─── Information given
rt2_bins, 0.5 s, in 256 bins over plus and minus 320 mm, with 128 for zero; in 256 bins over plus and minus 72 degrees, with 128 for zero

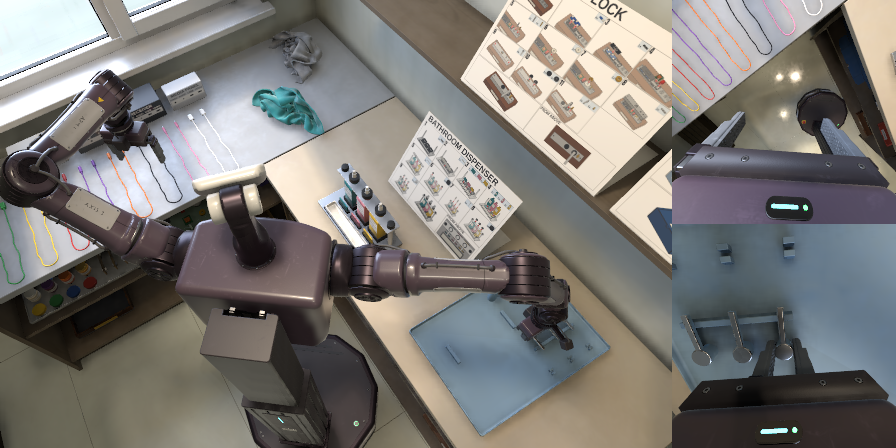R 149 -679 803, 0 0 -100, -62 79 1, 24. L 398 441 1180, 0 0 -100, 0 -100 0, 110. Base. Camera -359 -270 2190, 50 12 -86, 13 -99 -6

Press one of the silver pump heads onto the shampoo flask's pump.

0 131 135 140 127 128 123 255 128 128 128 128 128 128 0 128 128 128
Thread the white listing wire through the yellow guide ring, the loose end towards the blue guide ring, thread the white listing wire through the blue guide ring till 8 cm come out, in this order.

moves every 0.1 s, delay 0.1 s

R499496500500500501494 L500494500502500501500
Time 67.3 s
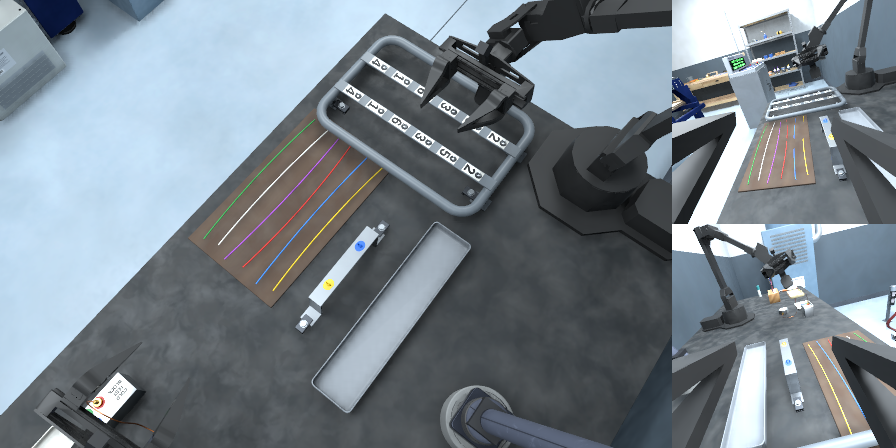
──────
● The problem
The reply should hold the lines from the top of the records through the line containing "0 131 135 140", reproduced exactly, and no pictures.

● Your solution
rt2_bins, 0.5 s, in 256 bins over plus and minus 320 mm, with 128 for zero; in 256 bins over plus and minus 72 degrees, with 128 for zero

R 149 -679 803, 0 0 -100, -62 79 1, 24. L 398 441 1180, 0 0 -100, 0 -100 0, 110. Base. Camera -359 -270 2190, 50 12 -86, 13 -99 -6

Press one of the silver pump heads onto the shampoo flask's pump.

0 131 135 140 127 128 123 255 128 128 128 128 128 128 0 128 128 128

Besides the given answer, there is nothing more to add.